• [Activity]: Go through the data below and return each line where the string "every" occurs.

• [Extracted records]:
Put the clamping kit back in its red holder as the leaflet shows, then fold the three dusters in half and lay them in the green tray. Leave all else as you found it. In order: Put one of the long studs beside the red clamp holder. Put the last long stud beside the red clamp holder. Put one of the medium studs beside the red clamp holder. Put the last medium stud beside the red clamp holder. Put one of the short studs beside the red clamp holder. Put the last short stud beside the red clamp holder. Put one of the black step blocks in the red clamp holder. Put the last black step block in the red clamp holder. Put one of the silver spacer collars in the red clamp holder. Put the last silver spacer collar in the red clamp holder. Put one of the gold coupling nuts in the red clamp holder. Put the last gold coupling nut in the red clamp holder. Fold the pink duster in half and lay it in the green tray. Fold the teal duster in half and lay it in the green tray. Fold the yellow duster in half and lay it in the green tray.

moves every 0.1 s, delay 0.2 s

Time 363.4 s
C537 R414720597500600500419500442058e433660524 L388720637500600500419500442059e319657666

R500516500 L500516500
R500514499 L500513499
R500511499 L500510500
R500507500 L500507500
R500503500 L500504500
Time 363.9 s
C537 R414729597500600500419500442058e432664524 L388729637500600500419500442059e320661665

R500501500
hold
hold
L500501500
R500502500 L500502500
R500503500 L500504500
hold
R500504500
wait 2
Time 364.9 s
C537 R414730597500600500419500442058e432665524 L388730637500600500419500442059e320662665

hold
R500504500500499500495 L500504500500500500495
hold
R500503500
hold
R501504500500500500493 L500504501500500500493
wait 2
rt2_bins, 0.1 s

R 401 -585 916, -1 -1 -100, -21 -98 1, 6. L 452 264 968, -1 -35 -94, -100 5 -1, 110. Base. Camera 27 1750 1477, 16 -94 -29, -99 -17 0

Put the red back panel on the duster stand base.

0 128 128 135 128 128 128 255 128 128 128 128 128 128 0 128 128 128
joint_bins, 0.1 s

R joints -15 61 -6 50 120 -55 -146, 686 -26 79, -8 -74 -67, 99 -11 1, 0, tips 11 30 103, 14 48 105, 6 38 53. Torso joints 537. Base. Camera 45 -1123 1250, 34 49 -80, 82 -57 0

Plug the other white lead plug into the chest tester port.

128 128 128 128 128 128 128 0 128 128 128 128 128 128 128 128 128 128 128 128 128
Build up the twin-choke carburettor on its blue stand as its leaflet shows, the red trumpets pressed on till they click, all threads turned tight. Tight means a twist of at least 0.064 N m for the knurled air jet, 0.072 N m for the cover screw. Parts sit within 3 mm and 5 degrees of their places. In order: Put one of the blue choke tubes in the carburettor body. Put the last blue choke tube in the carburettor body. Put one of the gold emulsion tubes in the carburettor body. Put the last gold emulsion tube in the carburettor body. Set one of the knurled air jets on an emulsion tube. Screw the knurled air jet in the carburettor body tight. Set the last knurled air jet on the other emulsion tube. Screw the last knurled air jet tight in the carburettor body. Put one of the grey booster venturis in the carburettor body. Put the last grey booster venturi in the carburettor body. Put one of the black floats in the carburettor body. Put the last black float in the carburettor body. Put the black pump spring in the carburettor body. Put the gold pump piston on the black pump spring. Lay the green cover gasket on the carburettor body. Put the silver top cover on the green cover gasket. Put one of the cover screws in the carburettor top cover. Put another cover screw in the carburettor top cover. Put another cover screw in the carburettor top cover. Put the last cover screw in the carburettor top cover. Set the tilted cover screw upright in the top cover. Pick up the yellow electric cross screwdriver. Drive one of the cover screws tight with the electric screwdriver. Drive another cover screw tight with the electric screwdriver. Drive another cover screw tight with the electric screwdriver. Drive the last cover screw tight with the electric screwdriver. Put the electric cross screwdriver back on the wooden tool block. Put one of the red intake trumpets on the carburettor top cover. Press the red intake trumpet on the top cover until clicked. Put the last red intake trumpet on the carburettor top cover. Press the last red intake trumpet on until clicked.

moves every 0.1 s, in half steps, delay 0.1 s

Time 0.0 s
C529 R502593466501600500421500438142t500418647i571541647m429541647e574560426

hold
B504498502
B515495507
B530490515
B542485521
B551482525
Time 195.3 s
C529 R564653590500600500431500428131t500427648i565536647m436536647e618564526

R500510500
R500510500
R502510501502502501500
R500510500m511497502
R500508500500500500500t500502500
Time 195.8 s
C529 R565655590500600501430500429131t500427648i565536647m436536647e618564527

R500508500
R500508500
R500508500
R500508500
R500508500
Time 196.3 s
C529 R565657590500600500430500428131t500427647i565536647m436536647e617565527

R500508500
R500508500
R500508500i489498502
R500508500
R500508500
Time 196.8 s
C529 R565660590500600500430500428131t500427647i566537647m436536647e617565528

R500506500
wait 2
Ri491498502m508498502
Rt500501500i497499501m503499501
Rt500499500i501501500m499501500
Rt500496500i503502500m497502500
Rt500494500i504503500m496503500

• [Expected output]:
moves every 0.1 s, delay 0.2 s
moves every 0.1 s, in half steps, delay 0.1 s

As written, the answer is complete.